It increases as the day approaches. It’s bad when I go to
bed the night before, it’s worse in the morning when I wake up, and when I’m
travelling to the hospital I’m so scared that I worry about the standard of my
driving. It’s what happened the last time I went for CT scans. Visiting the
hospital has now become the source of a deep sense of doom-laden dread.
So where has it come from? I’ve been to the Royal Derby
Hospital fifteen times
over the past year and a half and I don’t remember any of the visits killing
me. I had two operations, four incarcerations, and countless procedures both
invasive and non-invasive. I was anxious from the start of that process for
reasons I’ve explained on this blog, but this is more than anxiety. This is
different; this is cold fear.
I reason with myself, of course I do. I tell myself that I’m
being irrational. I argue that this is some sort of neurosis which has
developed, that it’s effectively a kind of phobia and that phobias are
irrational. I try to work out where it’s come from, but realise that the source
of such a phenomenon is rarely as simple as one event.

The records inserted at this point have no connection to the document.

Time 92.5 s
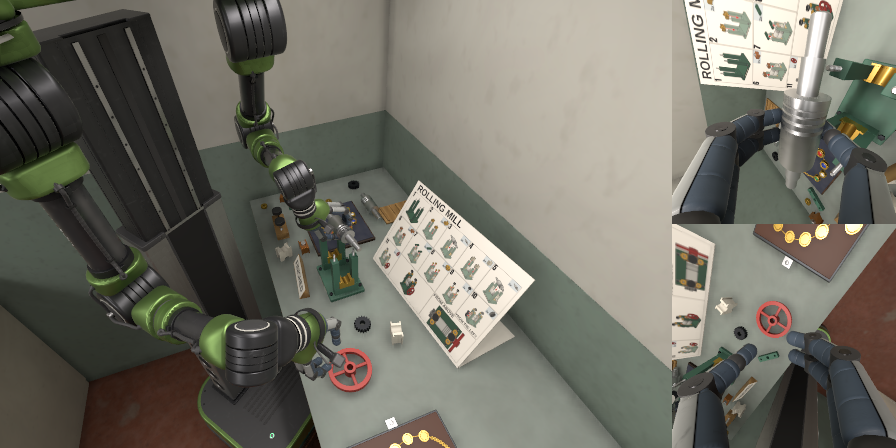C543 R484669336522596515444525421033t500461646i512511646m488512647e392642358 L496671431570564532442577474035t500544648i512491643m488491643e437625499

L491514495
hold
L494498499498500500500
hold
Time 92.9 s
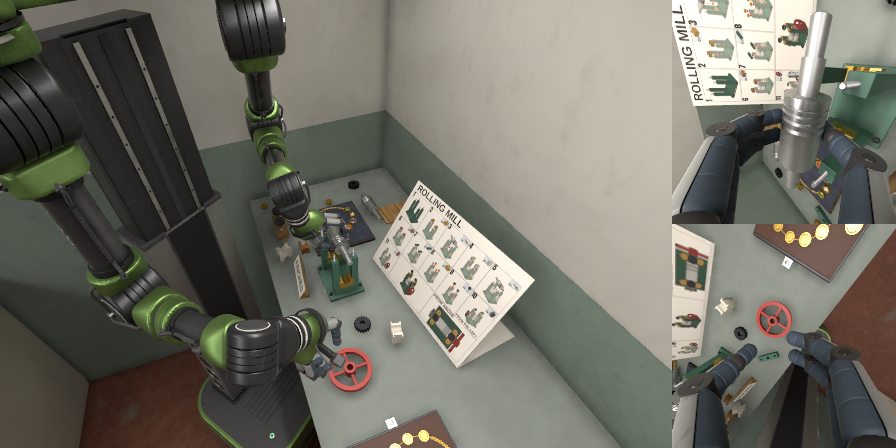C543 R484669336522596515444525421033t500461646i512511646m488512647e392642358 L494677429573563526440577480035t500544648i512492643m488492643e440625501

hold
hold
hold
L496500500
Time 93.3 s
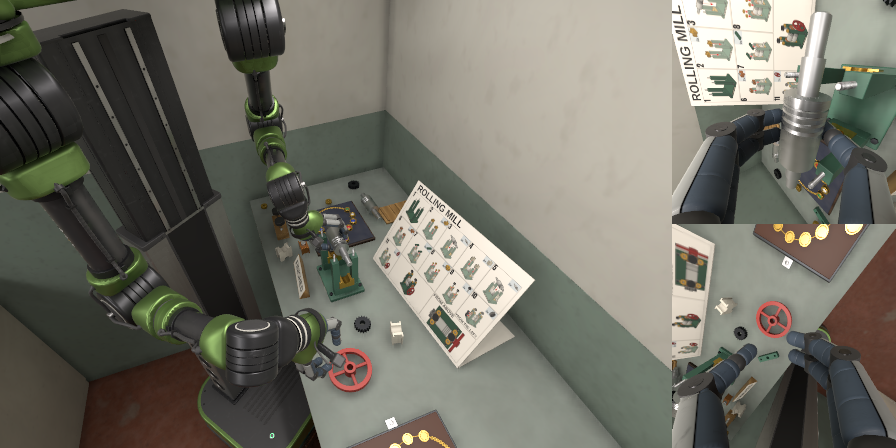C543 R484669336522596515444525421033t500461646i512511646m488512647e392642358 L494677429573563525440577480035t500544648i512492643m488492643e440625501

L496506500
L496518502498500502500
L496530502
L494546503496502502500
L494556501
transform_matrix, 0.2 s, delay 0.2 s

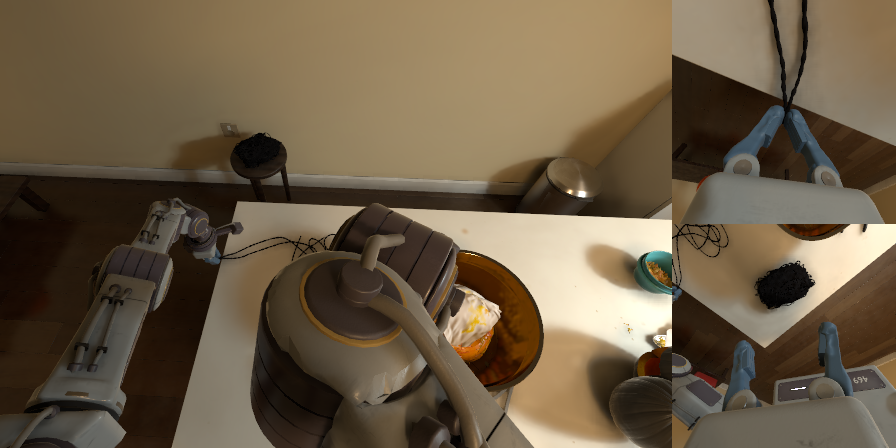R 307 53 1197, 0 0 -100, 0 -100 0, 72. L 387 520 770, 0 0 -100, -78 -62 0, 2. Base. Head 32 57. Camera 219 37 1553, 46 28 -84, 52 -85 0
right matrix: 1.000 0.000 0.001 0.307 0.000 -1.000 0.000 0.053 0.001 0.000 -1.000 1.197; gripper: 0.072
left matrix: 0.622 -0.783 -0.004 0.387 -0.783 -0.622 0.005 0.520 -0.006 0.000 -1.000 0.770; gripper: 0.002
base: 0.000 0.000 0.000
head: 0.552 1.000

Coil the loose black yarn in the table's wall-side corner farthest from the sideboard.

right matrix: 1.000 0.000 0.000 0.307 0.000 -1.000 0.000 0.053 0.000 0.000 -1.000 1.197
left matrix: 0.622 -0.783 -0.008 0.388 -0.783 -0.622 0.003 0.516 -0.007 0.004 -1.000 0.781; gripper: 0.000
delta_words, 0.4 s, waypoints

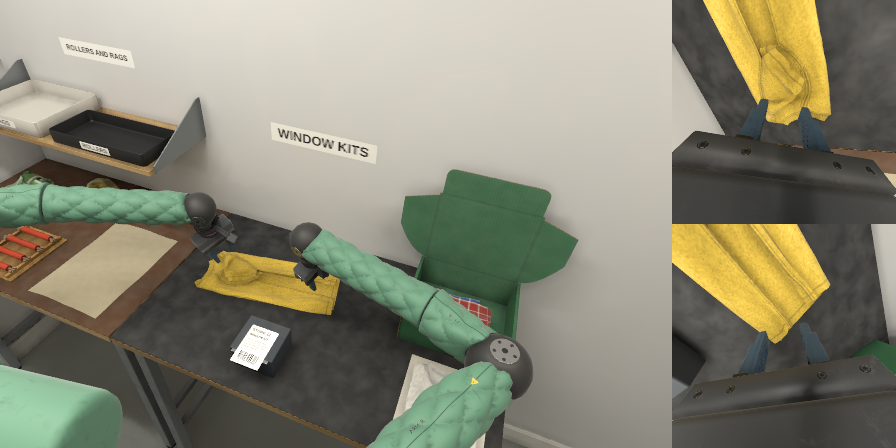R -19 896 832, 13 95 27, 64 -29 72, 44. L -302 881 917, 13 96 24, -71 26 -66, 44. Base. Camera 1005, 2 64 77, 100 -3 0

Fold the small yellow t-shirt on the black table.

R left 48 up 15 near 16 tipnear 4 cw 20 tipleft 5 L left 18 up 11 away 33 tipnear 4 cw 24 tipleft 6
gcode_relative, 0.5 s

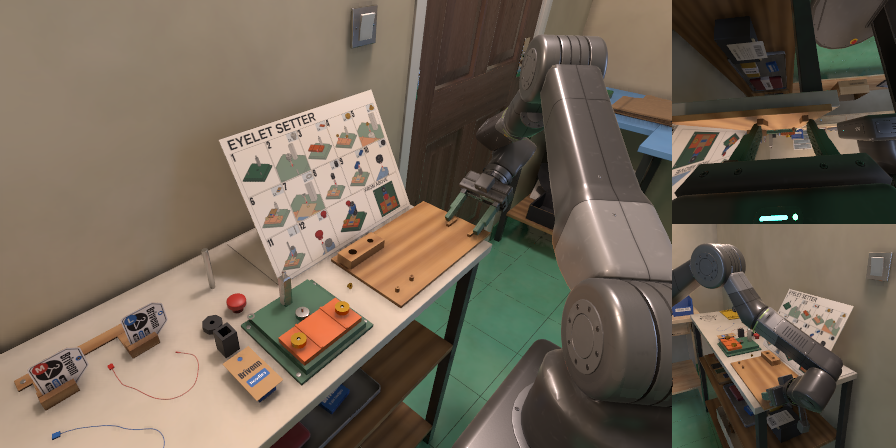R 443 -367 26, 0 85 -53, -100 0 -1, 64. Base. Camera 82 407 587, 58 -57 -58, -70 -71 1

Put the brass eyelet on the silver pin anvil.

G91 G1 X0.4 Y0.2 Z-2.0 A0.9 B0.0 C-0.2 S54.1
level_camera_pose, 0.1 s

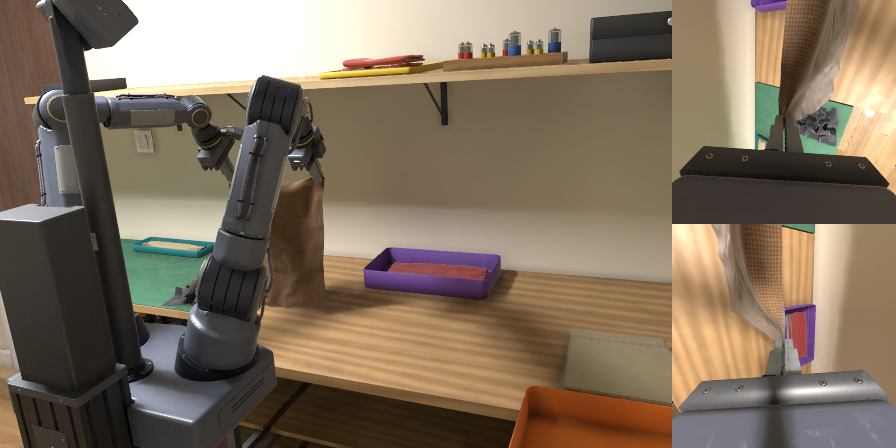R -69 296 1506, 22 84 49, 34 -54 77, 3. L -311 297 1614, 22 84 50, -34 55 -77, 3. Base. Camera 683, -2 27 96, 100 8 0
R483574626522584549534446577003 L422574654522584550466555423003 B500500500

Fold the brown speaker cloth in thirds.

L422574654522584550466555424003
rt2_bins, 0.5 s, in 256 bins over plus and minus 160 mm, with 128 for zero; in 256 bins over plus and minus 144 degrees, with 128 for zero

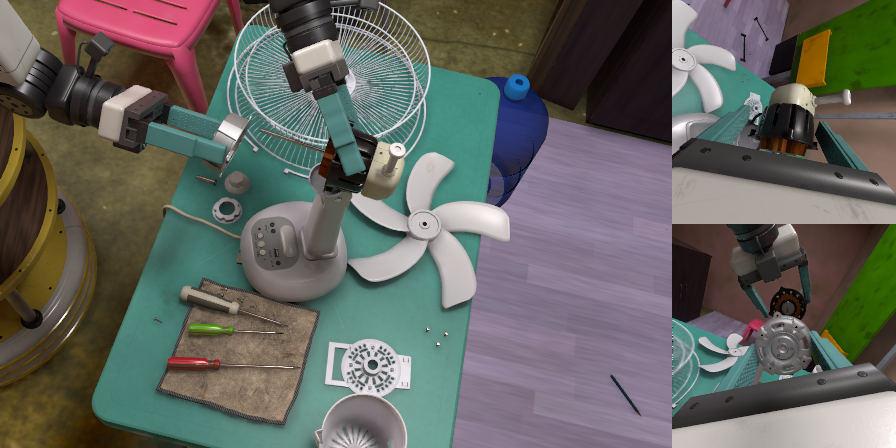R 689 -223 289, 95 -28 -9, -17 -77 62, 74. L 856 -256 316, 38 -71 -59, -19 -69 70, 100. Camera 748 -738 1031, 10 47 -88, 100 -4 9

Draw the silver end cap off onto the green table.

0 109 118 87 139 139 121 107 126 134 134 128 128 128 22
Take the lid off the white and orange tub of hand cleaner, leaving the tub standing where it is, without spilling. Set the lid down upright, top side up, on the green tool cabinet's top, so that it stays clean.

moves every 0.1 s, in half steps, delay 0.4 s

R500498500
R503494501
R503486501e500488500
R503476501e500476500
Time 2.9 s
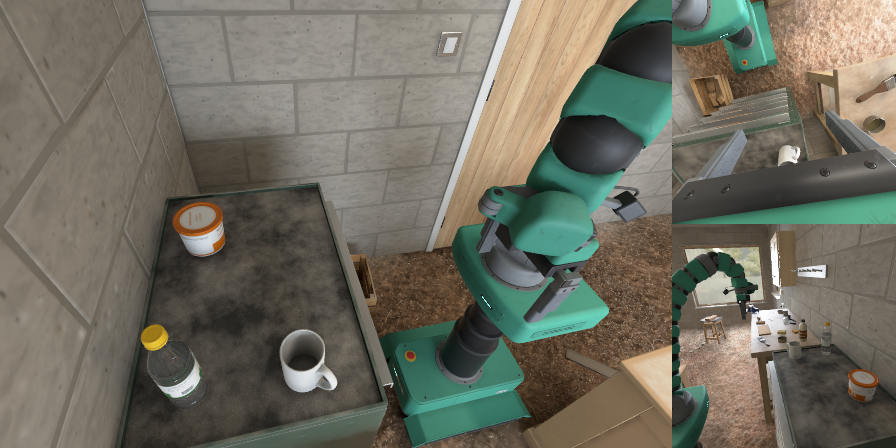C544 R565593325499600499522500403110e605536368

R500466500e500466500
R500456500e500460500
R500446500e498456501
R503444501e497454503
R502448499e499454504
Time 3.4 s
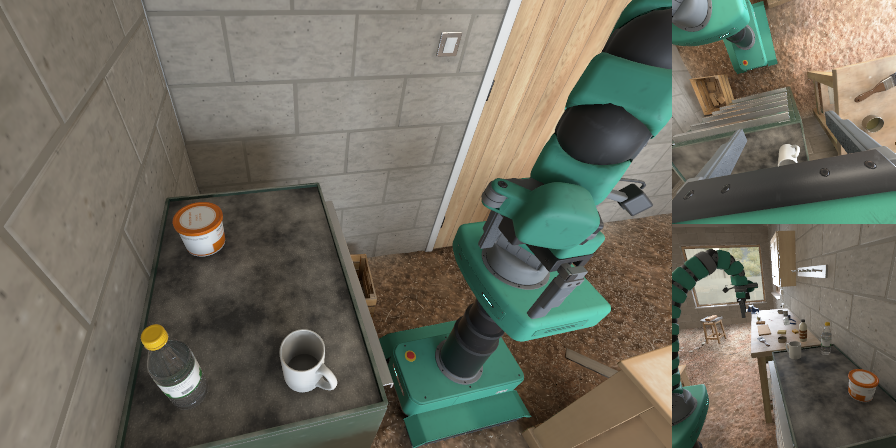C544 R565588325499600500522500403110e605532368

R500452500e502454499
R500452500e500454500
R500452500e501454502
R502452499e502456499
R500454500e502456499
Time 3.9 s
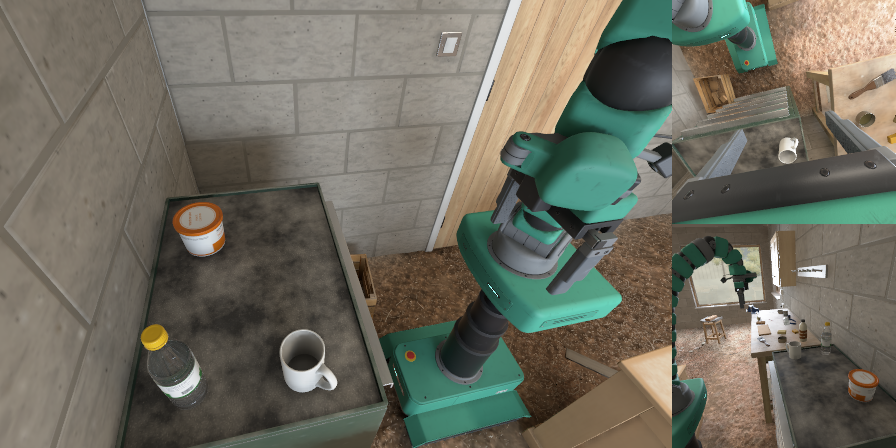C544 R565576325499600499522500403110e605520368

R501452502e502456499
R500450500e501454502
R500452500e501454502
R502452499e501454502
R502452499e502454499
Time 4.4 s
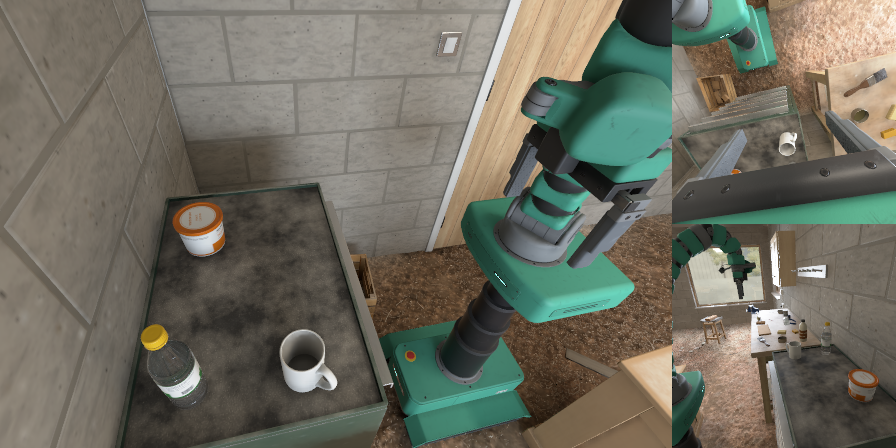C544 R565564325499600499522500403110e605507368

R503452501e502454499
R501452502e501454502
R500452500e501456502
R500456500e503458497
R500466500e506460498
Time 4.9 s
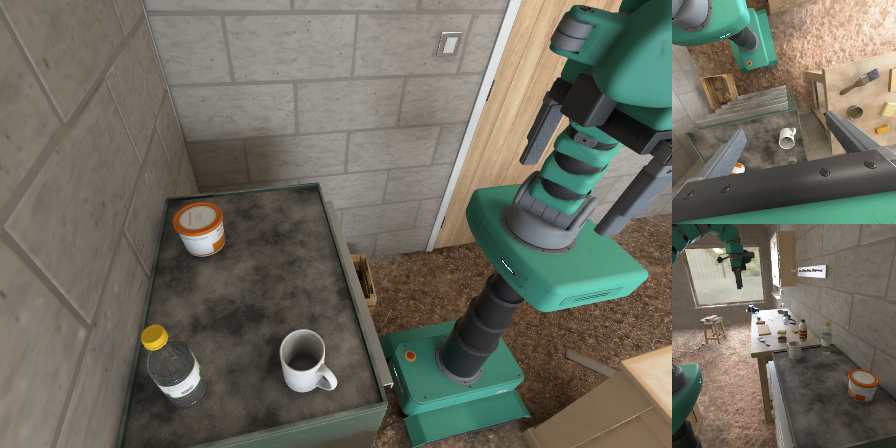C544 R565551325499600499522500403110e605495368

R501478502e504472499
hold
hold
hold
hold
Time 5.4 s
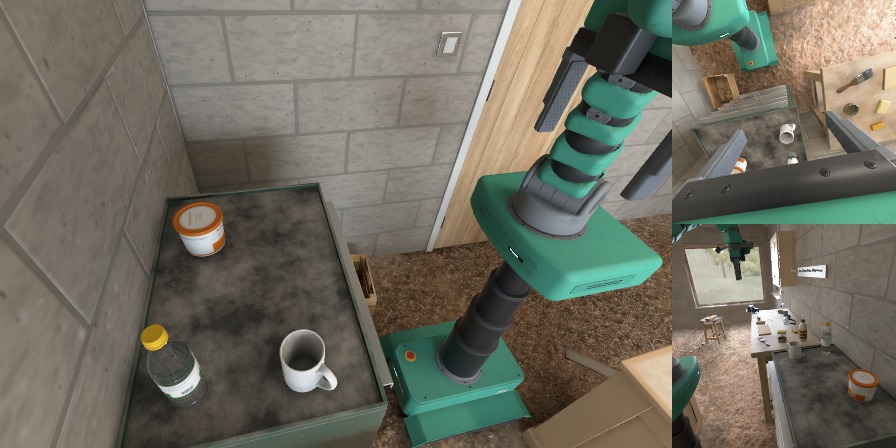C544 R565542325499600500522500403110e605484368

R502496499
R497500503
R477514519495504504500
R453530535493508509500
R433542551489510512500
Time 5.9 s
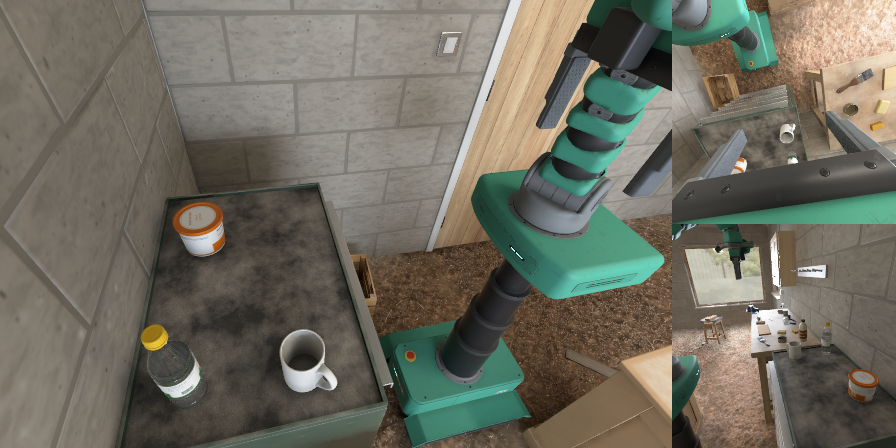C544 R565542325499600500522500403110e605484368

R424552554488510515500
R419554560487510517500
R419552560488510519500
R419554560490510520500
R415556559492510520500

I remember, for example, what I was led into the last time I
went to the Royal Derby for a first appointment regarding a new issue. It began
when they told me I had cancer. It wasn’t pleasant, and maybe that’s part of
the answer. And I know that the events of last year brought intimations of
mortality into sharp focus. Maybe that’s another part of the answer. I also
know that I’m cursed with a painfully acute sense of awareness and a high
emotional response faculty. I’m sure that’s part of the answer, too.
So is that it? I don’t know, but the reasoning doesn’t seem
to help much in allaying the fear. It goes quiet for a time when my mind is
occupied with something else, but then it jumps back in at the first
opportunity. And when it does it stares me in the eye and snarls like a
ravening tiger. Who wouldn’t be scared of a ravening tiger? Maybe I will have
more to say on the matter tomorrow night. (Or maybe I won’t.)